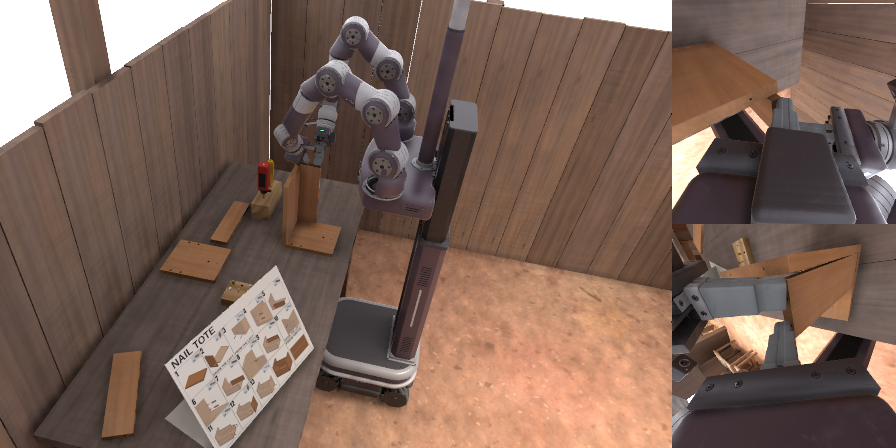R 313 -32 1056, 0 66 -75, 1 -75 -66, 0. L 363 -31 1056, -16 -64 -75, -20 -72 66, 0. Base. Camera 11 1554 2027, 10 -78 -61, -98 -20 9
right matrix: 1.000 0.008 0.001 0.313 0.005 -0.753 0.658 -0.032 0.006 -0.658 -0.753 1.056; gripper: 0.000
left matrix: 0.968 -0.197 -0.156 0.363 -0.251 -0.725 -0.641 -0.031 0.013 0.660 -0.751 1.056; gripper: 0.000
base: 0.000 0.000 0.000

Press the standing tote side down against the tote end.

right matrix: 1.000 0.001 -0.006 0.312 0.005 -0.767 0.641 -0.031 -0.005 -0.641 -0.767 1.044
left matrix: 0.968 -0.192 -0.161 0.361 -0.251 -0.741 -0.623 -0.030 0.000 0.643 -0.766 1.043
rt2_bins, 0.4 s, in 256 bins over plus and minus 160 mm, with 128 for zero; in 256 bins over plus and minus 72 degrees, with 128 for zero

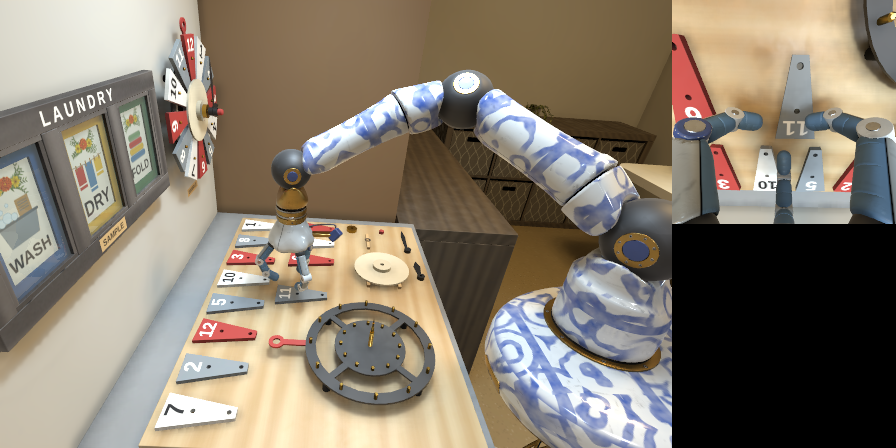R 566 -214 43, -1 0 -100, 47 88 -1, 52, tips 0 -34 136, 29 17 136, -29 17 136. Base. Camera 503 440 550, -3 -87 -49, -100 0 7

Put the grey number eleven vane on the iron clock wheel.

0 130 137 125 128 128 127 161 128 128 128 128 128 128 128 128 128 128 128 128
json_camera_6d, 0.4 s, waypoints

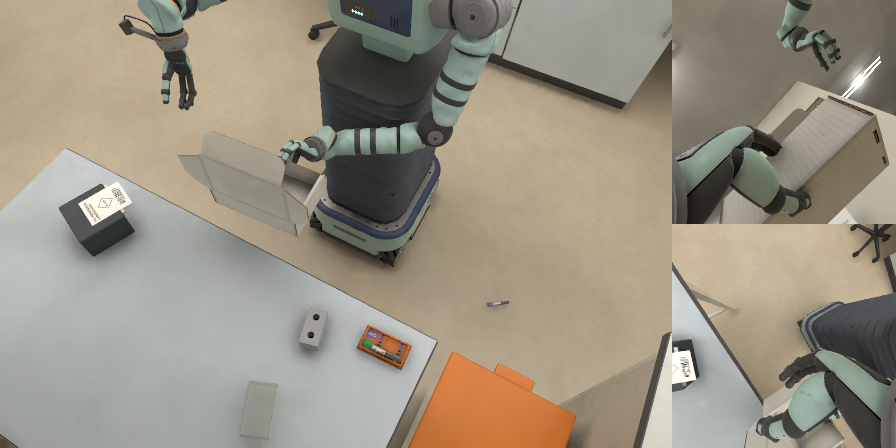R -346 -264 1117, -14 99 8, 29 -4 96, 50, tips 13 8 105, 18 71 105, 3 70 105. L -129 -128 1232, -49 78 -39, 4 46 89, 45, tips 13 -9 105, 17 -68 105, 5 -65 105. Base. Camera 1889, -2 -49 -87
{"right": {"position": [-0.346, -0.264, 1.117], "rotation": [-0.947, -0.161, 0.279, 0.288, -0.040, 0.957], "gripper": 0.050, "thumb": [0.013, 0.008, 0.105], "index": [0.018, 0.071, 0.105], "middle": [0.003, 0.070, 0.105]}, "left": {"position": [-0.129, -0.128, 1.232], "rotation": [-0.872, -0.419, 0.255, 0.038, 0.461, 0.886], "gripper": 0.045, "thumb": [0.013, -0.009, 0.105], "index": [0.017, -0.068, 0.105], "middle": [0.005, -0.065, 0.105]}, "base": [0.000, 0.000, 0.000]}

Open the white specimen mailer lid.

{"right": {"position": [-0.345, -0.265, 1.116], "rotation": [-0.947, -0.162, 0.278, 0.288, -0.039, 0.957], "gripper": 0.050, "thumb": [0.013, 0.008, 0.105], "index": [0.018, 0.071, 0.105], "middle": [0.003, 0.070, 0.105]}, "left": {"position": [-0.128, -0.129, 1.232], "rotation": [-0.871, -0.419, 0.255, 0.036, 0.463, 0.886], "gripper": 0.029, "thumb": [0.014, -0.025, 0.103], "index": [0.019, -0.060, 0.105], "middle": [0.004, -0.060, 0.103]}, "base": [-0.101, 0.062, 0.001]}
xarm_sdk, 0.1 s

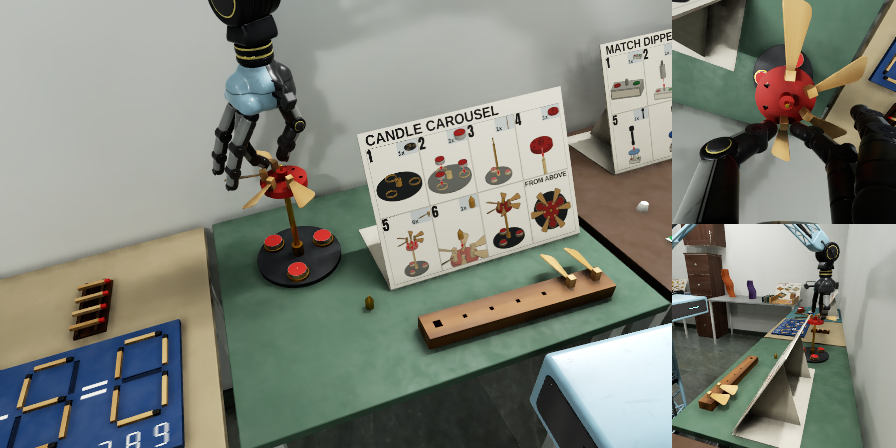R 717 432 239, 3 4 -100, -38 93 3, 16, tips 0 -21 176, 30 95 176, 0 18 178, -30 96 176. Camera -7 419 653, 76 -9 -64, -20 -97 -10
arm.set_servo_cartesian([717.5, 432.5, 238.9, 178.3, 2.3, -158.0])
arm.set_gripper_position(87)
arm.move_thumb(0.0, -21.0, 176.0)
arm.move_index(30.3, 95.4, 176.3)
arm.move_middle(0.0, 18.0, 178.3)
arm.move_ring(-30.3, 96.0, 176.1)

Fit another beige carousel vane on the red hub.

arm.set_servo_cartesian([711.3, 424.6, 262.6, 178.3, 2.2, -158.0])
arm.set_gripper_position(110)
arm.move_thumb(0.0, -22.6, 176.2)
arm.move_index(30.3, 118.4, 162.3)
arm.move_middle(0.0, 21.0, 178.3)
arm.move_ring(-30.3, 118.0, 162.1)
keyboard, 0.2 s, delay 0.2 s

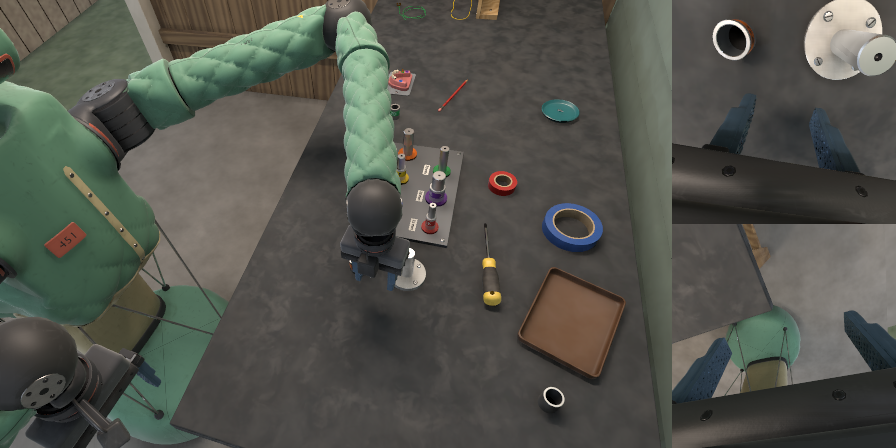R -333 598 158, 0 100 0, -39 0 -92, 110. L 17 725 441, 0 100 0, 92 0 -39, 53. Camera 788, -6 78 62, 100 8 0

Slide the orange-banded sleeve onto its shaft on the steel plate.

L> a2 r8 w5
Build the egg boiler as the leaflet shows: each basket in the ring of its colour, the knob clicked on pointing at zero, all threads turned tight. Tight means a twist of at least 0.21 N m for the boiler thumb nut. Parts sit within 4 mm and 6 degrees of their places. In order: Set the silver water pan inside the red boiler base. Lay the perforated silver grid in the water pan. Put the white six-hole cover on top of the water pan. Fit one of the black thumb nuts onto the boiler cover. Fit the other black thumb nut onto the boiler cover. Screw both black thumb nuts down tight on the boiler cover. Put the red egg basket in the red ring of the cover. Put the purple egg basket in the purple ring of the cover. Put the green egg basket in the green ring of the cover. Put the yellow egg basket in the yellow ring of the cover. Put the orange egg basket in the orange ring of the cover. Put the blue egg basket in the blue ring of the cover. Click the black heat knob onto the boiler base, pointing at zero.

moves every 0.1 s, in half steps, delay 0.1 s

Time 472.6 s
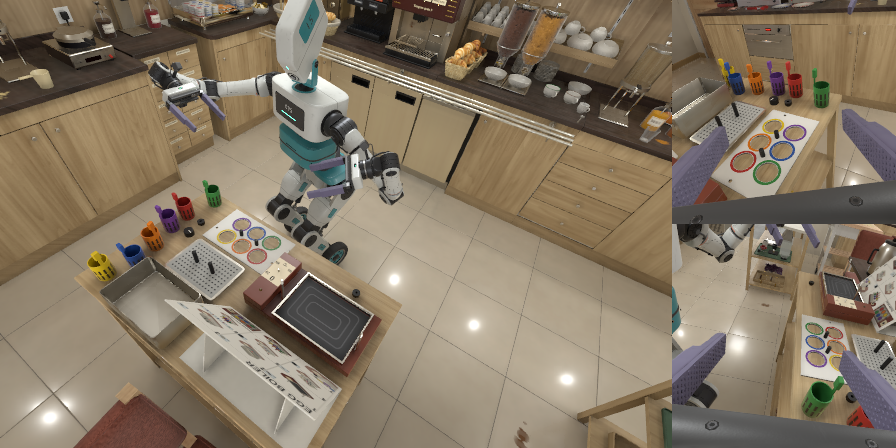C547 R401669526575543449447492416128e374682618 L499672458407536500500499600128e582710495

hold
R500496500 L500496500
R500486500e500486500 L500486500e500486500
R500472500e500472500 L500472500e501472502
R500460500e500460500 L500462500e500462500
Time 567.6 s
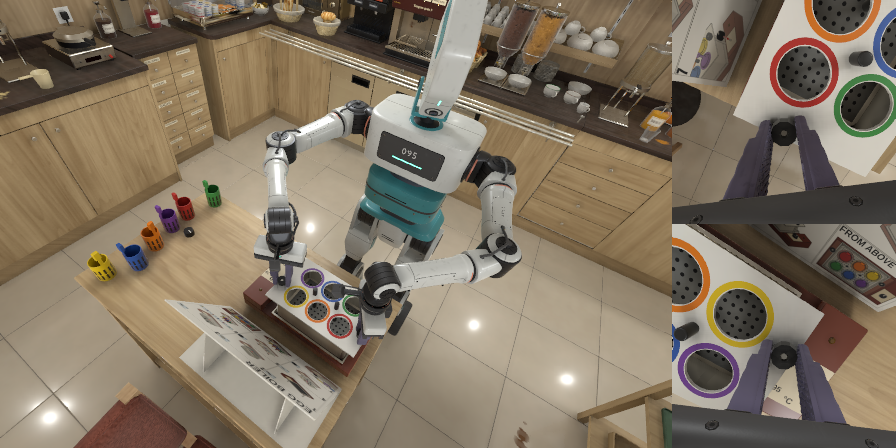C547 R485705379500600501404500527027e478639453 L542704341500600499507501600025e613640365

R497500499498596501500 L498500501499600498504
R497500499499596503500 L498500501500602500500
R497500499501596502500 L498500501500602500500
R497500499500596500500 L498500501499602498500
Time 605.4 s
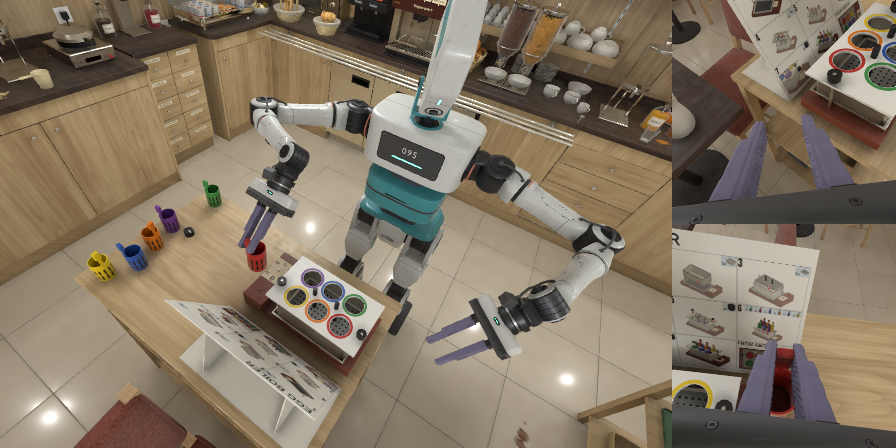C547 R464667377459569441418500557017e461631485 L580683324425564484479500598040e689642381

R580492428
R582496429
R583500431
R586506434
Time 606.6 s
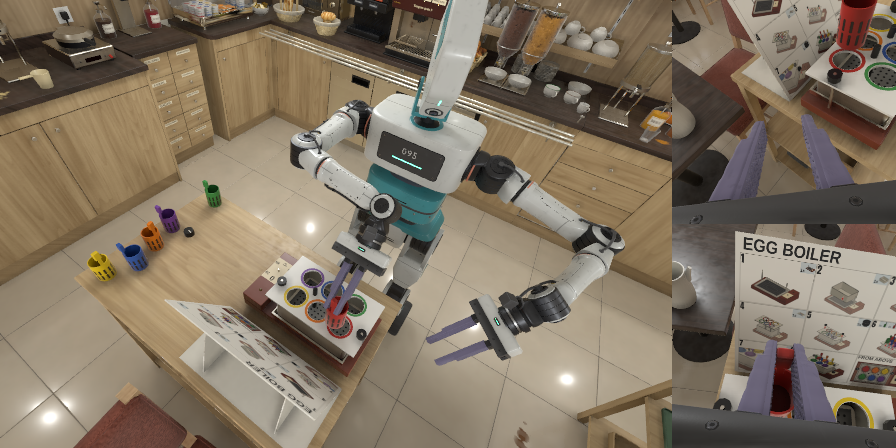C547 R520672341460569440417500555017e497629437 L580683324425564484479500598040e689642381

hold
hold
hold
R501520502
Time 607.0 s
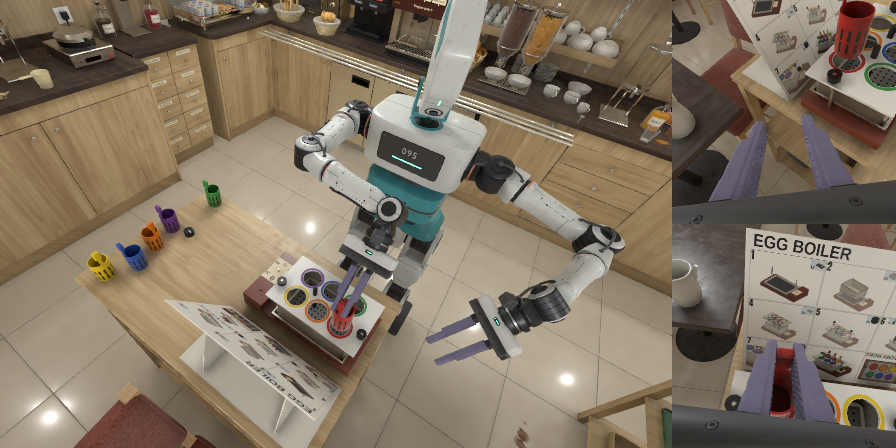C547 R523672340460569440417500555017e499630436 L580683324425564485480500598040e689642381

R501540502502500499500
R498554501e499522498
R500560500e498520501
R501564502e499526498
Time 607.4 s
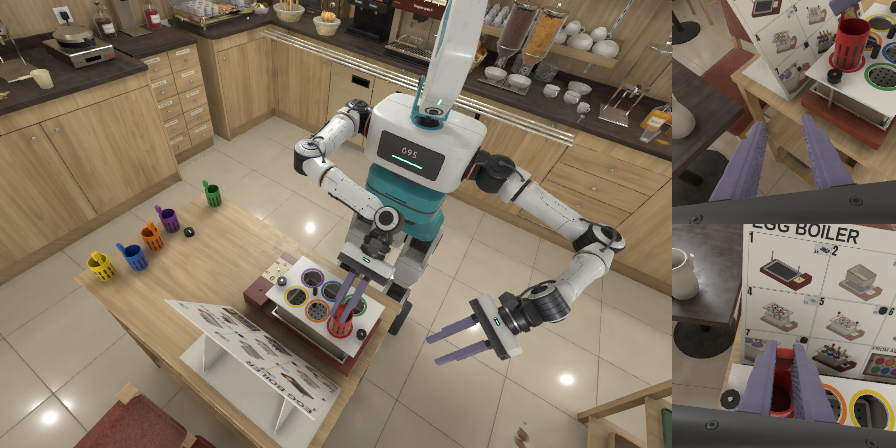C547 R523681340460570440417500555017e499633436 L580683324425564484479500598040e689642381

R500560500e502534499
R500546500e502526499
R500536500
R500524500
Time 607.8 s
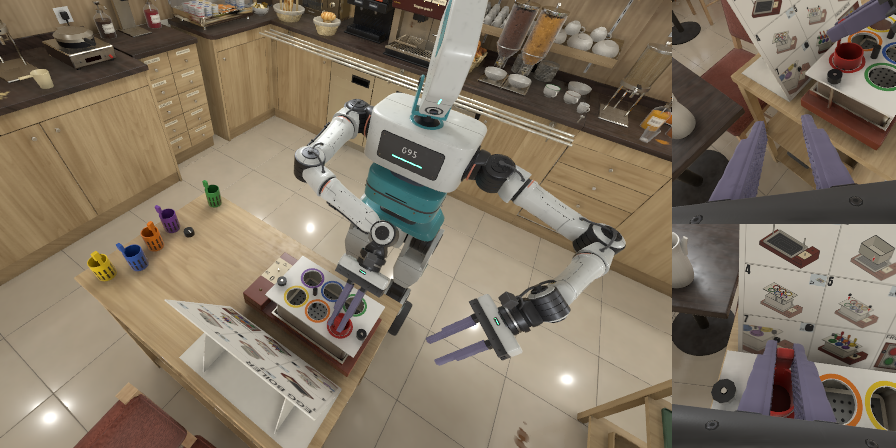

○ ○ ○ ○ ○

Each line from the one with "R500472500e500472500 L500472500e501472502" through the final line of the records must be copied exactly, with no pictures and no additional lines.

R500472500e500472500 L500472500e501472502
R500460500e500460500 L500462500e500462500
Time 567.6 s
C547 R485705379500600501404500527027e478639453 L542704341500600499507501600025e613640365

R497500499498596501500 L498500501499600498504
R497500499499596503500 L498500501500602500500
R497500499501596502500 L498500501500602500500
R497500499500596500500 L498500501499602498500
Time 605.4 s
C547 R464667377459569441418500557017e461631485 L580683324425564484479500598040e689642381

R580492428
R582496429
R583500431
R586506434
Time 606.6 s
C547 R520672341460569440417500555017e497629437 L580683324425564484479500598040e689642381

hold
hold
hold
R501520502
Time 607.0 s
C547 R523672340460569440417500555017e499630436 L580683324425564485480500598040e689642381

R501540502502500499500
R498554501e499522498
R500560500e498520501
R501564502e499526498
Time 607.4 s
C547 R523681340460570440417500555017e499633436 L580683324425564484479500598040e689642381

R500560500e502534499
R500546500e502526499
R500536500
R500524500
Time 607.8 s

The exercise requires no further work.